CK Hutchison, now led by Li’s son Victor Li, has been caught in the crosshairs of increasing tensions between the U.S. and China since it announced an agreement to sell 43 ports — including two in Panama — to a consortium led by BlackRock Inc. While the conglomerate is set to make $19 billion in cash proceeds from the deal, the agreement has enraged Beijing after President Donald Trump touted it as a reclamation of the Panama Canal.

“The operating environment for the group’s businesses is expected to be both volatile and unpredictable,” Chairman Victor Li said in the statement. He cautioned about headwinds from geopolitical developments, which could in turn spawn supply chain disruptions in the early part of 2025.

The group will rein in capital spending and new investment, while tasking its businesses to increase productivity and reduce operating spending, Li said.

Several Chinese state agencies are studying CK Hutchison’s ports deal for any potential security breaches or antitrust violations, Bloomberg previously reported. It’s unclear what levers China can pull to block the deal, given that it involves the company’s overseas assets only. The group has kept all of its ports in Hong Kong and mainland China. 

CK Hutchison’s statement didn’t mention the sale of its ports portfolio, including the two terminals it operates in the Panama Canal.
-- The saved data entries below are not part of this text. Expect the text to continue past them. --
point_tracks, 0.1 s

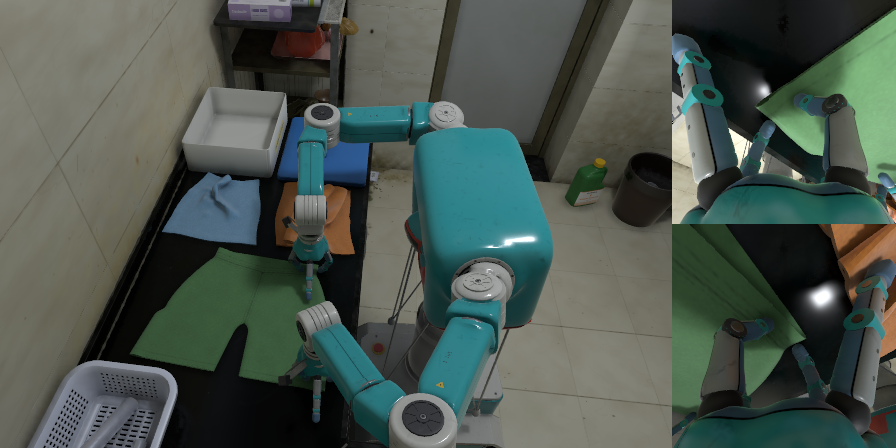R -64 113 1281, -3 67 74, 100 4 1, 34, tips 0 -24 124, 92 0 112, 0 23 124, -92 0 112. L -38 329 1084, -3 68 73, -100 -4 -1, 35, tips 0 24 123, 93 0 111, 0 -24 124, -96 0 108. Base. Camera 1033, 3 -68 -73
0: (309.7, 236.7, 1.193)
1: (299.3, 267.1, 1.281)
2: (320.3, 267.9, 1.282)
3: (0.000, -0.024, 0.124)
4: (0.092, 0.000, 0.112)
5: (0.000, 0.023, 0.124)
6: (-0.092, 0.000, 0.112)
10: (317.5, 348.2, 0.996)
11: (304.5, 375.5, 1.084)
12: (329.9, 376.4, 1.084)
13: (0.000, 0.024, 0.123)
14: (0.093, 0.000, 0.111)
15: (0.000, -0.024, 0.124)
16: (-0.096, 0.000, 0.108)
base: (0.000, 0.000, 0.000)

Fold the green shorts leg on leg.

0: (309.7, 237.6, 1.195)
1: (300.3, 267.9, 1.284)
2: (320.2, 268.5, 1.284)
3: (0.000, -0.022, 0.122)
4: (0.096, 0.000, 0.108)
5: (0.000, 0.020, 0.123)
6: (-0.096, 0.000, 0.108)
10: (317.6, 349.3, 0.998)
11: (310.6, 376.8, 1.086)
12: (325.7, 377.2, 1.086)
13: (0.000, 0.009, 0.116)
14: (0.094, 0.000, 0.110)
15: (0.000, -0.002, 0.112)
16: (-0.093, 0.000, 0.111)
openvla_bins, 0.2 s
While the group typically holds press and analyst briefings following the announcement of its annual results, they were skipped this year, highlighting the sensitivity of the deal.

The company reported an 11% increase in revenue at its ports and related services business, with earnings before interest, taxes, depreciation and amortization rising 19%, helped by more export activities in a port in southern China, as well as supply chain relocations benefiting ports in Asia and Latin America.

But the ports sector remains CK Hutchison’s smallest revenue contributor with an input of 9%, falling behind other businesses including retail, infrastructure and telecommunications.  

The group has reported progress in a planned merger of its £15 billion ($19.4 billion) U.K. telecoms business with Vodafone Group Plc, which secured approval from the country’s antitrust authorities. The group is working with the authorities to put in place the final undertakings in order to close the transaction within the first half of this year, it said in the statement. 

Meanwhile, investors have boosted options bets to an eight-year high, as they await more clues on the ports deal, a definitive agreement for which is expected to be signed by April 2. 

The group’s operations in Hong Kong and mainland China mainly include ports in places like Shenzhen and Shanghai, supermarkets, health and beauty retail, telecommunications and biotech development. These businesses could become targets if Chinese authorities decide to penalize the company for selling to the U.S. what they view as strategic assets to China’s interest.

But the group’s diversified global portfolio could help ease the impact of a potential political fallout. Hong Kong and China accounted for 12% of revenue in 2024, while Europe, Canada and Australia made up the bulk of the rest.

The Li family’s real estate arm CK Asset Holdings Ltd. reported net income of HK$13.7 billion, compared to HK$17.3 billion in the previous year. Hong Kong, the company’s main property market, has been experiencing a prolonged downturn due to expensive interest rates and an oversupply of homes. CK, along with other developers in the city, will have to offer apartments on the cheap to lure buyers.